Él dijo: «¿Quién eres, Señor?». Y le dijo: «Yo soy Jesús, a quien tú persigues; dura cosa te es dar coces contra el aguijón», Hechos 9: 5 (RV95).
Cuando era niño teníamos una pequeña granja cerca de Boulder, Colorado. Papá compró varias vacas lecheras para nuestro consumo y también para vender la leche. Fue a comprar las vacas y las llevaba en un remolque, una o dos a la vez, a nuestras cuadras. Ayudarlo fue un gran placer hasta que llegó con Queeney. Cuando papá y yo la bajamos del remolque, se fue al comedero. Poco después giró, me vio, y comenzó a correr hacia mí. Yo también corrí y salté la cerca; estuvo a punto de alcanzarme.
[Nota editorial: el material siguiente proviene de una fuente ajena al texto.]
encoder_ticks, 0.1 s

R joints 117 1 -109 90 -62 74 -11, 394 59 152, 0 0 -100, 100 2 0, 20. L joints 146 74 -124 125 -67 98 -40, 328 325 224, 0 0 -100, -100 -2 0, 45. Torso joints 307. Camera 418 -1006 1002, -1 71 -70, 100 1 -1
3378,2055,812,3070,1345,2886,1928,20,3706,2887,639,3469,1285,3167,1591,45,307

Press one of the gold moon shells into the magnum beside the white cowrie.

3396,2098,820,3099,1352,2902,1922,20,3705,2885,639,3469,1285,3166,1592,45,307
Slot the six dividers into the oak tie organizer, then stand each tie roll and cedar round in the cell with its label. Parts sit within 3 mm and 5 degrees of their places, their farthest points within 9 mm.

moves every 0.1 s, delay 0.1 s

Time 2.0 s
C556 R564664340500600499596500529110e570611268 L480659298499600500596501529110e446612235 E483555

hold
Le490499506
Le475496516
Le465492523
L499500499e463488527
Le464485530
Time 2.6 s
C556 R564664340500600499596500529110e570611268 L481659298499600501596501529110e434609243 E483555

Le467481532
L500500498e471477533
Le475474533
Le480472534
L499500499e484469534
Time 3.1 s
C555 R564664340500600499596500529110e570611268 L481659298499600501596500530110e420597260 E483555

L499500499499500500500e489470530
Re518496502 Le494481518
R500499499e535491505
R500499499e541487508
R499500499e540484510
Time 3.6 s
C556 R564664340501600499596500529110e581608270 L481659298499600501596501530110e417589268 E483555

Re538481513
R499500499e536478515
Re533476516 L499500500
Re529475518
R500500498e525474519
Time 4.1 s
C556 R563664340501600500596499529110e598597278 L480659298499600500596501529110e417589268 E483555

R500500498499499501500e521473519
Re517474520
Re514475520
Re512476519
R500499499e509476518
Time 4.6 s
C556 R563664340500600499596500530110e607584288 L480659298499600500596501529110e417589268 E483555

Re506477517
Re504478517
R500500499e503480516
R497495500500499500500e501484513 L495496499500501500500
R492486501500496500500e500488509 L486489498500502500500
Sentí mucho miedo, así que siempre tuve cuidado de no cruzarme en su camino. Pero cuando me veía aproximarme al corral, se me acercaba. Como nos separaba la cerca, yo la provocaba. Evidentemente lo mismo le había sucedido en su hogar anterior, y no le agradaban los chicos.
Algunos meses después un cargamento de tubería se salió del camión y derribó a mi padre; se rompió el tobillo. Se lo enyesaron y no pudo trabajar durante varias semanas. Así que mi madre, mi abuela y yo tuvimos que ordeñar las vacas. Todas eran tranquilas, pero teníamos que sujetar a Queeney. Mamá ordeñaba las vacas en la mañana y a mí me tocaba en la tarde. La primera vez pasé con mucho cuidado de una vaca a otra. Pero cuando me senté en mi banquito a ordeñar a Queeney, de inmediato supo que tenía un ordeñador diferente. Volteó la mirada, me vio, y aun sujeta comenzó a dar coces. Me refugié entre dos vacas cercanas. ¡Caray, qué coces tan fuertes! Sentí alivio de no haber salido herido. Mamá terminó de ordeñar a Queeney y yo jamás volví a tocarla.
Saulo perseguía a los cristianos pero Dios al final lo detuvo, y le preguntó por qué. Le dijo a Saulo que no debía dar coces contra él. Queeney estuvo a punto de darme una coz porque soy humano, pero nosotros no podemos darle coces a Dios. Él nos invita, como invitó a Saulo, a buscarlo y aceptarlo. Acepta hoy invitación.